Are your travel habits making journeys more expensive?

Here's a TV piece I've just done on Oyster data and how it can now be analysed to show how good commuters are at finding the cheapest fares.

The research has been carried out at University College London (UCL) by a post-doctorate researcher Neal Lathia (@neal_lathia, external). His website is here, external.

What the researchers have done is analyse Oyster data from Transport for London, external (TfL) over a set period and extrapolate the findings over a year. It covers data from the Tube, buses and DLR.

They claim it shows that actually most commuters' journeys are extremely predictable and that many Londoners don't buy the cheapest ticket.

For example, many use Oyster Pay As You Go when perhaps a seven-day travel card would be cheaper or an annual card would work out better. Also some people use a seven-day card and only use it twice.

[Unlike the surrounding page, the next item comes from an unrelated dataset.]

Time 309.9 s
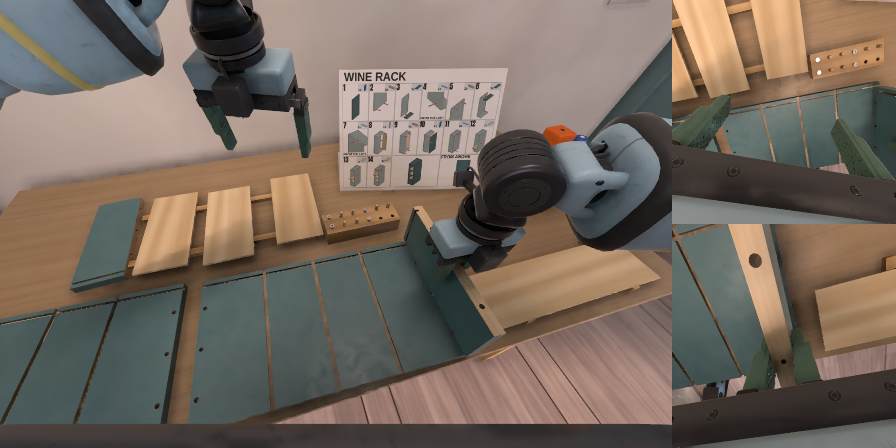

Millions of Londoners making these little mistakes adds up to an overspend of £200m a year.

Figure 'overstated'

Using the data, the researchers have come up with this "decision tree, external". This explains what ticket you should be buying if you travel within zones 1 and 2. Have a go and see if it works.

What the researchers want is for TfL to use a commuter's travel data over a year to recommend what ticket would be cheapest - a bit like amazon.co.uk does when you buy a book.

TfL has welcomed the research but it said the figure is overstated.

It says what the research does not take into account is convenience and the millions of different little things that make lives unpredictable.

Also, not many people want to stump up for an annual ticket.

TfL says the Oyster card system is actually very efficient.

Certainly, Londoners are very savvy about which tickets they buy but, habit and convenience play a large part when sometimes cheaper tickets are available.